From 26, with Love

In my 25s, I became whole.

26

One year ago, on my birthday, I wrote about how blessed I felt by turning 25. Little did I know, I was about to enter a quarter-life crisis that ultimately led me to the best six months of my life.

When I turned 25, I was scared; I had no plans in life; I had just broken up with my boyfriend, and unaware of it, I was getting a bit depressed for many reasons. But then I spent some incredible moments, from having a fling in Barcelona which I will never forget, to getting to know myself more through someone else, to realizing that a minor depression was surging. 

Yes, I spent a few months feeling sad and sorry for my situation. However, I kept asking myself two questions that haunted me every day. The first one: what do I want to do? Followed by: who do I want to be? The impossible answers to those questions led me to a dark and unknown path in which I could not see the light. 

I was lost in my head and confused about my life, my heart, and my profession. I began to second doubt every decision, to the point I thought I had my heart broken by a man 11 years older than me. 

Today, turning 26, I realize all that had to happen because I couldn’t be more honest when I say: that I have never known this happiness in my time on earth.

In the second part of my 25s, I learned so much. Much more than what I thought was possible. 

In my 25s, I learned that happiness doesn’t come from other people but from yourself. That judgment is not made against you but by people that feel so insecure or different; they don’t know how else to look at you. 

So don’t let their judgment become yours.

I also learned that what I thought was a heartbreak was only a crush gone wrong and that if it weren’t for that, I wouldn’t have looked at myself when I needed to. Learning this led me to look at myself, to stop thinking about what others wanted to see in me, and start seeing what I wanted to be.

In my 25s, I learned how to be with myself, let some friendships go, and let others come into my life. I discovered that happiness is what you make, not what others think of it. I learned how to lead a healthier lifestyle and how meditation is a form of self-love.

In my 25s, I learned that having a romantic partner is not necessary to be validated by society, that being alone can sometimes lead to the outmost form of love: your own.

In my 25s, I learned that leaving my insecurities behind brought me many unique experiences. Like bringing new people into my life by going to a brunch with friends and meeting a wonderful new friend like Lia. Or stopping at the dog park and making friends with wonderful people.

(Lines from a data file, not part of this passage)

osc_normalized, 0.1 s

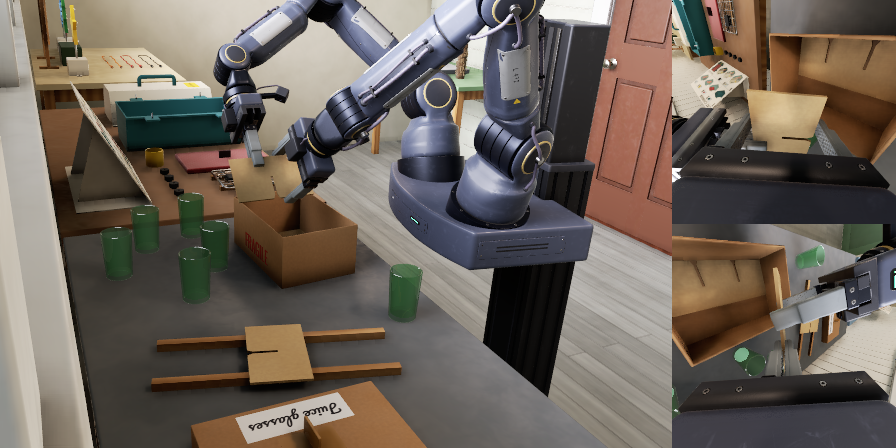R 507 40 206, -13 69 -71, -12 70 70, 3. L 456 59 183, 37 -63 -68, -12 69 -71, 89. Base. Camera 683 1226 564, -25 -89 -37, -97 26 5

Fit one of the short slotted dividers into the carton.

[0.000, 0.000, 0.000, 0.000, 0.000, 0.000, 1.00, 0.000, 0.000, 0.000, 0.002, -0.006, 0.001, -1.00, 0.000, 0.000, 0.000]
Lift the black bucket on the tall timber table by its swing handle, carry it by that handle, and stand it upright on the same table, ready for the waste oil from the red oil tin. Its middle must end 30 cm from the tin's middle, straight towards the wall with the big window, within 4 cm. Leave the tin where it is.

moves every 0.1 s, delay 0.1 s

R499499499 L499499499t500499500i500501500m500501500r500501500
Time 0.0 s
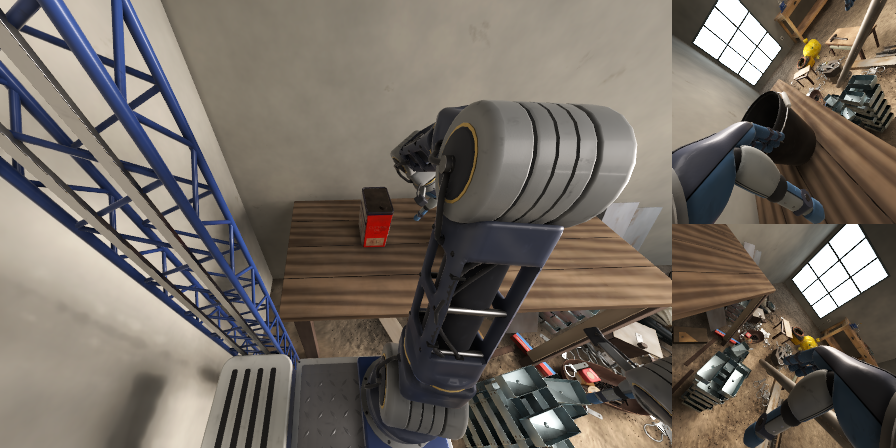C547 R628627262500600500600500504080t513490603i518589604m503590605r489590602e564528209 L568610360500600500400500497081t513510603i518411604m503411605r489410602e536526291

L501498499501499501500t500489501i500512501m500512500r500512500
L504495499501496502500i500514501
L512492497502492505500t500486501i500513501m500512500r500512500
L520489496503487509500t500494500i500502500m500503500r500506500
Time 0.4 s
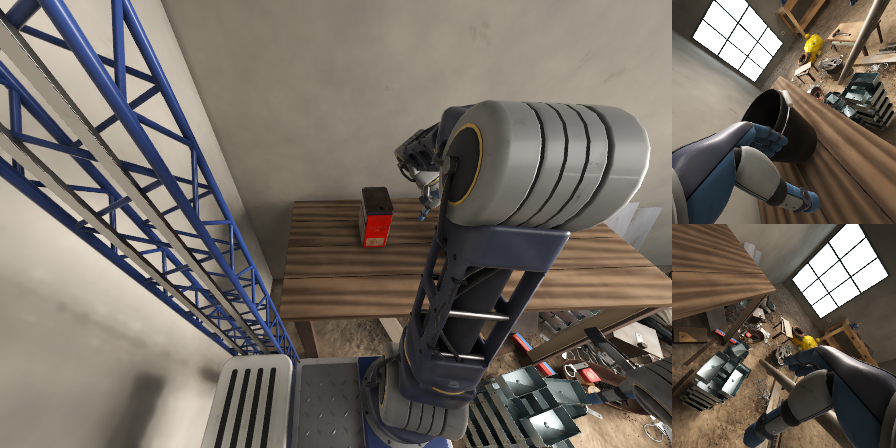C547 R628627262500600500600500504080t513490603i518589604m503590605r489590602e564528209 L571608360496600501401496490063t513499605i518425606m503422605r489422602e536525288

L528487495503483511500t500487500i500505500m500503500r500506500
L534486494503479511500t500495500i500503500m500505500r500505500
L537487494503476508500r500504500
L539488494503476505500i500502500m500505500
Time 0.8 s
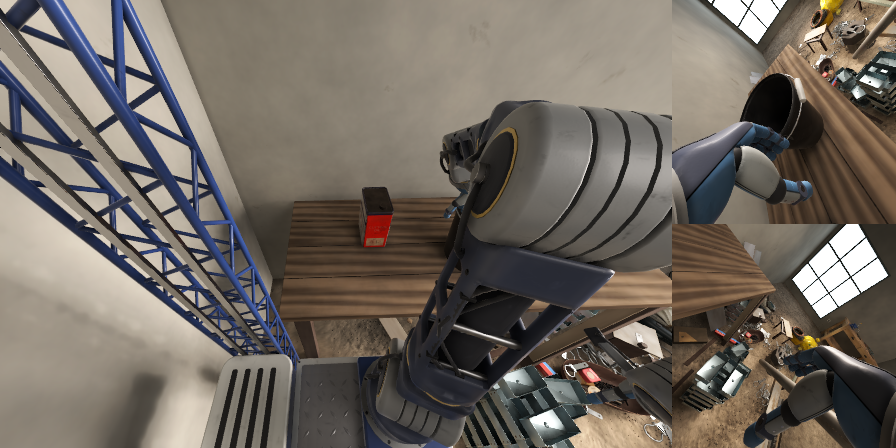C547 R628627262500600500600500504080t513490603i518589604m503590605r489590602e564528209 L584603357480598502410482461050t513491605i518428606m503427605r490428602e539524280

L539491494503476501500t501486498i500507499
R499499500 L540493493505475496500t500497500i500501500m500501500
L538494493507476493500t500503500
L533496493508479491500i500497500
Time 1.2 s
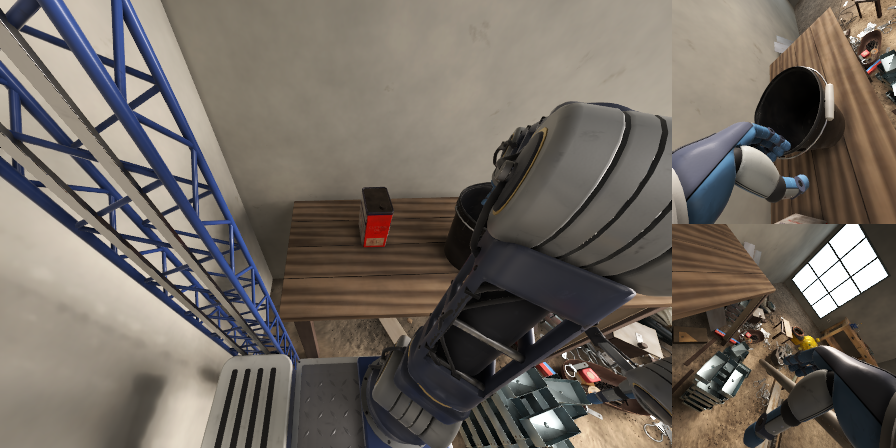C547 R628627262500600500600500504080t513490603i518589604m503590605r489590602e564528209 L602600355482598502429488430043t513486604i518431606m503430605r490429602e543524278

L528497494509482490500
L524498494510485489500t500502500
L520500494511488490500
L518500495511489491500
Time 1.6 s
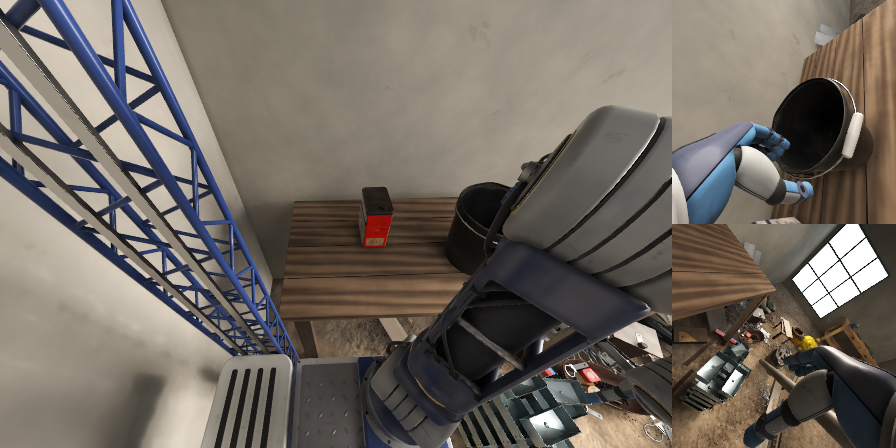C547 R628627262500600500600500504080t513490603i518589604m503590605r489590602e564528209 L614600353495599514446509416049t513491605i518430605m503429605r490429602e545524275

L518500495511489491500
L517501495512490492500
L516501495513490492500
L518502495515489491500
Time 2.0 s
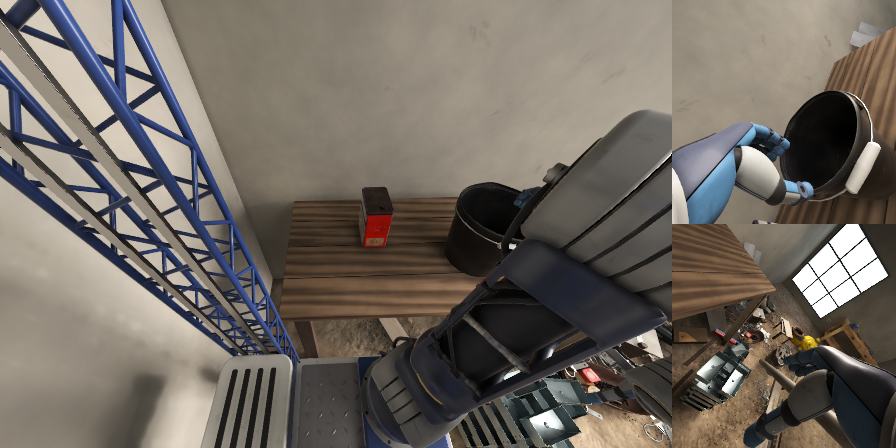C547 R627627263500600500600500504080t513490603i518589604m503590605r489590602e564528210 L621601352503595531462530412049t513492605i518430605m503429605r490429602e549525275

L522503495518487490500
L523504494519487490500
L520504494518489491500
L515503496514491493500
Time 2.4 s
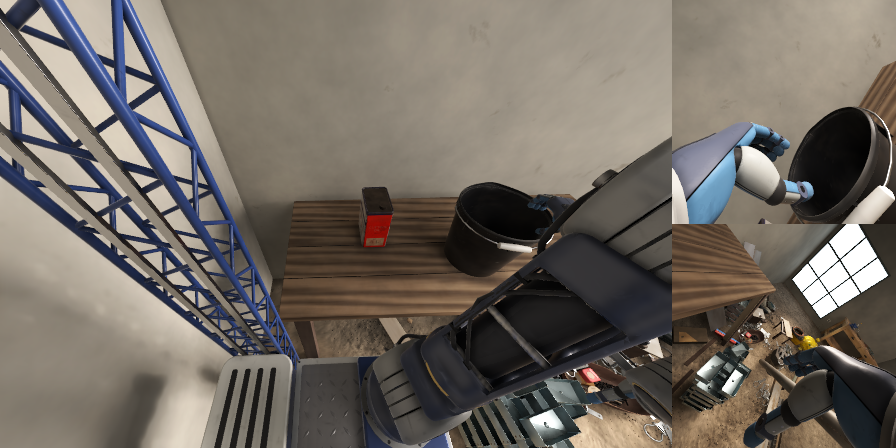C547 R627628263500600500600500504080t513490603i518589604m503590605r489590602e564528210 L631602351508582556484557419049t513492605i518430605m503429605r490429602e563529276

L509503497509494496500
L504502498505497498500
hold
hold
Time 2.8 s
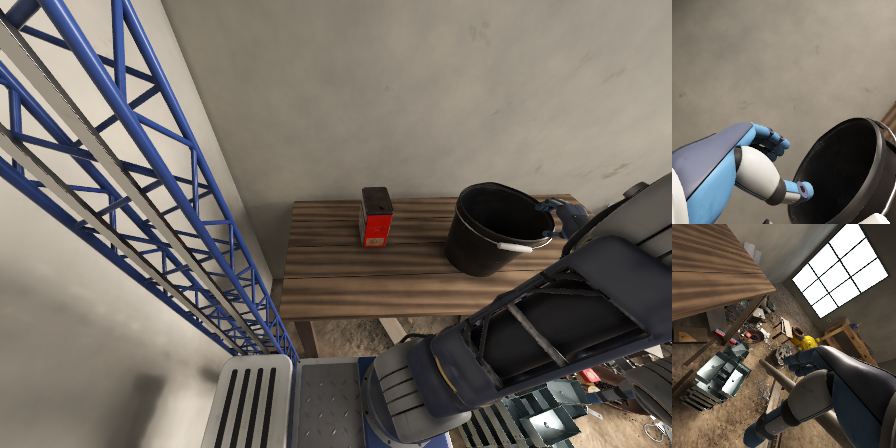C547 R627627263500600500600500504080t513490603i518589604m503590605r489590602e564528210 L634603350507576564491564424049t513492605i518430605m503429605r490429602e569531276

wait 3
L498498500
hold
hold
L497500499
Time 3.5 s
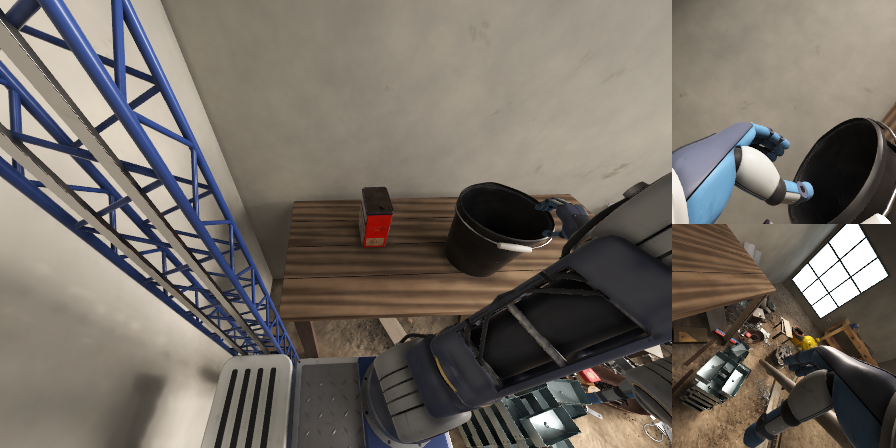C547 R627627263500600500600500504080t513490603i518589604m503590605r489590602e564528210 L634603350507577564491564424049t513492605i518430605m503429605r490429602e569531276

In my 25s, I learned the value of friendship, of brotherhood. I realized that having friends like Louis, Alex, and Almu in my life, made my days better. And that no matter where I go, they will be unforgettable. I learned that some friends come and go, but the important ones always stay along.

In my 25s, I recovered many friendships and learned how to ask for forgiveness. My three best friends and sisters taught me the importance of being there when a friend needs you.

In my 25s, I learned that life moves fast and that if you don’t live in the moment, it will pass you like a shooting star. Every moment counts, even the sad ones, because it is of those moments we are made of. Moments of tears, laughter, incertitude, love, dance, fights, hugs, joy, confusion, nostalgia, anger, solitude, and friendship. Those little moments fill you with inexplicable joy.

In my 25s, I learned what I was put in this life to do. And without knowing it, I got the job of my dreams.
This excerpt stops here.